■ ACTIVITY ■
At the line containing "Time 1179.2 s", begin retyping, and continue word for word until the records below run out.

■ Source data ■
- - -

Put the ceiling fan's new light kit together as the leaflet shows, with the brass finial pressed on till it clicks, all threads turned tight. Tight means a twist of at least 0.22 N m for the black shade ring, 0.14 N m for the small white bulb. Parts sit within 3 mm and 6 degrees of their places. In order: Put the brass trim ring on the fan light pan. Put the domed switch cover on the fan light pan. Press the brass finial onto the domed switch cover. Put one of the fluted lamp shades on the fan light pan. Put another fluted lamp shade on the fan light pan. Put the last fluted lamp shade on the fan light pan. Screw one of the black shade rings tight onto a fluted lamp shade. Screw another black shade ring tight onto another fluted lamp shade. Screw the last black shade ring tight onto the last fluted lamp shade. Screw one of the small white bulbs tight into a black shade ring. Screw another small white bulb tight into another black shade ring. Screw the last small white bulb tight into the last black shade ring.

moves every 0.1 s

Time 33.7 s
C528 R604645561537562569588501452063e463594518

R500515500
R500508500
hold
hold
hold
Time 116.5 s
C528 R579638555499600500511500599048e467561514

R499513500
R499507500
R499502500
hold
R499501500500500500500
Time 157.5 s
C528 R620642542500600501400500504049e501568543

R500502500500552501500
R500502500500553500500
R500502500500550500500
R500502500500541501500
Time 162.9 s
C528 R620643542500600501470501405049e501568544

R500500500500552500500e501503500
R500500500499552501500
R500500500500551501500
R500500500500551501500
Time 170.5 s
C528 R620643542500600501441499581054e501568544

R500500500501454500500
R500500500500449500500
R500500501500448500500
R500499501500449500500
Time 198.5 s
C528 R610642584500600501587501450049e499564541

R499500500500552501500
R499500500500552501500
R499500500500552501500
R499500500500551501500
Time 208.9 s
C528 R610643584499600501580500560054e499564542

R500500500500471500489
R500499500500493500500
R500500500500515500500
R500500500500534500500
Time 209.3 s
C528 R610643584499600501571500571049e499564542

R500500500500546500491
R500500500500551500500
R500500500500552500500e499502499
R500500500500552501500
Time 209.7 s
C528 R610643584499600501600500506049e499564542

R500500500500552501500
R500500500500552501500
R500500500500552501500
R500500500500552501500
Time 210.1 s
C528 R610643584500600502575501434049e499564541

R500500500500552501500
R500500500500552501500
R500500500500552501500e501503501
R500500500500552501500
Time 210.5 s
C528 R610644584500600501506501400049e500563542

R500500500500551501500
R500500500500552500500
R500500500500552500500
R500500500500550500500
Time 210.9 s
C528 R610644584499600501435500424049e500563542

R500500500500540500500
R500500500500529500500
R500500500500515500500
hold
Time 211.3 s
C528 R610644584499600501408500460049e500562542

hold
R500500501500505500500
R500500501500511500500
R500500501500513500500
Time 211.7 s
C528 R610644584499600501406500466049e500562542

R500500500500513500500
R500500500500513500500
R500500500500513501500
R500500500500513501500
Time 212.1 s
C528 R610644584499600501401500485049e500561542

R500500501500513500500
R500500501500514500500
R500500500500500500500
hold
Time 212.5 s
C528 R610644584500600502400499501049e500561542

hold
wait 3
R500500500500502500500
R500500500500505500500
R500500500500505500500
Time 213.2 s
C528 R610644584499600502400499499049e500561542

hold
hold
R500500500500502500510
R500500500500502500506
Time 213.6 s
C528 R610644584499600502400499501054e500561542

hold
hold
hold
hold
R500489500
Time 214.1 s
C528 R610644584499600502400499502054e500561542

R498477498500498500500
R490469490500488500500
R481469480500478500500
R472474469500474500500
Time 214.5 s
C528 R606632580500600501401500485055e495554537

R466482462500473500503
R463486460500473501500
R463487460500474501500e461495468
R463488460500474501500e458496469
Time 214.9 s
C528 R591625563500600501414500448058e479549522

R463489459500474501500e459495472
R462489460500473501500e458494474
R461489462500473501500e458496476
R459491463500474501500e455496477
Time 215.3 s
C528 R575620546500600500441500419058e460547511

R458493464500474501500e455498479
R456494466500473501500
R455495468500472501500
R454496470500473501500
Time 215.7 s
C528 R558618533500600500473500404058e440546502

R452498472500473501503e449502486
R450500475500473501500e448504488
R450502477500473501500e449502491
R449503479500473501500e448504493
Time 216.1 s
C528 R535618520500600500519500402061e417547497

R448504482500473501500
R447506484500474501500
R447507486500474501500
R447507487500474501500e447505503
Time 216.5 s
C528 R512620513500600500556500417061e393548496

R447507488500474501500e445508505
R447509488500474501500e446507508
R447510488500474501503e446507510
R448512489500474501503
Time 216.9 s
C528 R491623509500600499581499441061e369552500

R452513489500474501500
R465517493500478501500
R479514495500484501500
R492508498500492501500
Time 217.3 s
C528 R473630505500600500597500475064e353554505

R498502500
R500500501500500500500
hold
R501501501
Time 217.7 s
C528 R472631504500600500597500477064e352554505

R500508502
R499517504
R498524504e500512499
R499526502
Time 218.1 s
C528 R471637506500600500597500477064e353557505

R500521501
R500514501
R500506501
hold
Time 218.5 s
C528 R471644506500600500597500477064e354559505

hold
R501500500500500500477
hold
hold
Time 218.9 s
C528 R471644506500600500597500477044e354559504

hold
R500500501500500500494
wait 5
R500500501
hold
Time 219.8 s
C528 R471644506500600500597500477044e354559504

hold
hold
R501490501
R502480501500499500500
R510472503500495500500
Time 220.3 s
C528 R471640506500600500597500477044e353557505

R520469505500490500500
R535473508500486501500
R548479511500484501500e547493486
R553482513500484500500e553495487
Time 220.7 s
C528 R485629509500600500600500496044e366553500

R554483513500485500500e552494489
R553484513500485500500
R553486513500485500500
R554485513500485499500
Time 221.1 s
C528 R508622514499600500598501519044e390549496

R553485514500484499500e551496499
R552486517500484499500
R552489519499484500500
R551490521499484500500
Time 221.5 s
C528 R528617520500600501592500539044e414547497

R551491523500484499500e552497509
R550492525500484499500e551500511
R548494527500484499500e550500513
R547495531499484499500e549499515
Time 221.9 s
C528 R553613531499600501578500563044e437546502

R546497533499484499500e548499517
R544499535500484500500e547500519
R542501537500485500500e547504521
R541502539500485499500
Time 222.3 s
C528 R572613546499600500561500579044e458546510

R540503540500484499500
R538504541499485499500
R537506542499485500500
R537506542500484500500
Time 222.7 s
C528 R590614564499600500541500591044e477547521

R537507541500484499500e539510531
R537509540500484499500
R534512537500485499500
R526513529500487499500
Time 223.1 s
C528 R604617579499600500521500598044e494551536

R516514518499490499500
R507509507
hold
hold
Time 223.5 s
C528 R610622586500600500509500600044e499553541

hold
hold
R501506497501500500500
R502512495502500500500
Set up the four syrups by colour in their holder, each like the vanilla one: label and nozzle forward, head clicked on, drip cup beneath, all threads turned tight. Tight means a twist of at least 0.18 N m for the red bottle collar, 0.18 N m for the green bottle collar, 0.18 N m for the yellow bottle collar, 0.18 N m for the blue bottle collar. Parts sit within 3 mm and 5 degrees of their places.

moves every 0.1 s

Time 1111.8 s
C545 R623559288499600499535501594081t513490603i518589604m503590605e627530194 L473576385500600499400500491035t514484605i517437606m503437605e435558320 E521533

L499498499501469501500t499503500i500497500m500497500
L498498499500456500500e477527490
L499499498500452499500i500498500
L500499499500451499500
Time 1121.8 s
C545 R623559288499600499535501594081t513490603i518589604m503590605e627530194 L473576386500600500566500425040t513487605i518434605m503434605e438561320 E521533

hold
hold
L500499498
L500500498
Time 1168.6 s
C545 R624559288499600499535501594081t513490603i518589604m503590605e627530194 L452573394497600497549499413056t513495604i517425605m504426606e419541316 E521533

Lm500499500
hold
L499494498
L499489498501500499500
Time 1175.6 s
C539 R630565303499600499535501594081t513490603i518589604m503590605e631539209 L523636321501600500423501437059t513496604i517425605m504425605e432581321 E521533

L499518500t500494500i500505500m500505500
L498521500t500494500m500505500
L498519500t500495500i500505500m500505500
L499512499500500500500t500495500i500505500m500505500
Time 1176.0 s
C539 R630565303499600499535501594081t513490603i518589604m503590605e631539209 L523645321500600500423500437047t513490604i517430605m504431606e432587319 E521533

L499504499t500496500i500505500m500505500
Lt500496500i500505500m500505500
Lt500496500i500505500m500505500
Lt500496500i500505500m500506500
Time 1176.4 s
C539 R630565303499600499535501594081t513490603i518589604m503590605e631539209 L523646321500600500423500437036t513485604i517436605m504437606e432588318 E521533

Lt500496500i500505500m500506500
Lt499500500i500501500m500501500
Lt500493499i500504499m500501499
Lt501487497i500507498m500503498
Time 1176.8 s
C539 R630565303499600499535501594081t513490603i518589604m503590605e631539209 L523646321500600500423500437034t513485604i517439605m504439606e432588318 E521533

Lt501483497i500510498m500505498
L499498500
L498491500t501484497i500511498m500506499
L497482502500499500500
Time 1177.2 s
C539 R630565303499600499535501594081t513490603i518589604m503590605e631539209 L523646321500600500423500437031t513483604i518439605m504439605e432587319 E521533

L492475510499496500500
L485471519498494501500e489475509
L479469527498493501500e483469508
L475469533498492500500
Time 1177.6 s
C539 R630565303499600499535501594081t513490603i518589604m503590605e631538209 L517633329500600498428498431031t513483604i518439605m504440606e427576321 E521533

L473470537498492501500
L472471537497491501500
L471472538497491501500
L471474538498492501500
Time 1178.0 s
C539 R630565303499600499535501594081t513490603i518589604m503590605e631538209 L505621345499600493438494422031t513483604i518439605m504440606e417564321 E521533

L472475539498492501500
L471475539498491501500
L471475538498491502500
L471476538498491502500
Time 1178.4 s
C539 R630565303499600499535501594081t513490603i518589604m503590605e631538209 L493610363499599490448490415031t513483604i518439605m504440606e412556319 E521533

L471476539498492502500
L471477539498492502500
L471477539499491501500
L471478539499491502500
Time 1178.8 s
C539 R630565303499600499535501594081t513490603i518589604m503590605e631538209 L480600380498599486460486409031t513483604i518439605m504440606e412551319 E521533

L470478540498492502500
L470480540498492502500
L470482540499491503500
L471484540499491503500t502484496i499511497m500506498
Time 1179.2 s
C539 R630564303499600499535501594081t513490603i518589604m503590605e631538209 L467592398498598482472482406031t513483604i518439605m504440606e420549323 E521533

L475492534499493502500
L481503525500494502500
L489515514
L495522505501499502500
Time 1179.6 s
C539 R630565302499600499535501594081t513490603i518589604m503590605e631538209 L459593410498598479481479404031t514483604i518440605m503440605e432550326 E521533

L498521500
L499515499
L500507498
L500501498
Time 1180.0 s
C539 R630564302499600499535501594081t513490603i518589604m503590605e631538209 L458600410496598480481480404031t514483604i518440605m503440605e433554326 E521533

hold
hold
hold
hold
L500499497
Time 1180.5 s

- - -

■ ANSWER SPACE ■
Time 1179.2 s
C539 R630564303499600499535501594081t513490603i518589604m503590605e631538209 L467592398498598482472482406031t513483604i518439605m504440606e420549323 E521533

L475492534499493502500
L481503525500494502500
L489515514
L495522505501499502500
Time 1179.6 s
C539 R630565302499600499535501594081t513490603i518589604m503590605e631538209 L459593410498598479481479404031t514483604i518440605m503440605e432550326 E521533

L498521500
L499515499
L500507498
L500501498
Time 1180.0 s
C539 R630564302499600499535501594081t513490603i518589604m503590605e631538209 L458600410496598480481480404031t514483604i518440605m503440605e433554326 E521533

hold
hold
hold
hold
L500499497
Time 1180.5 s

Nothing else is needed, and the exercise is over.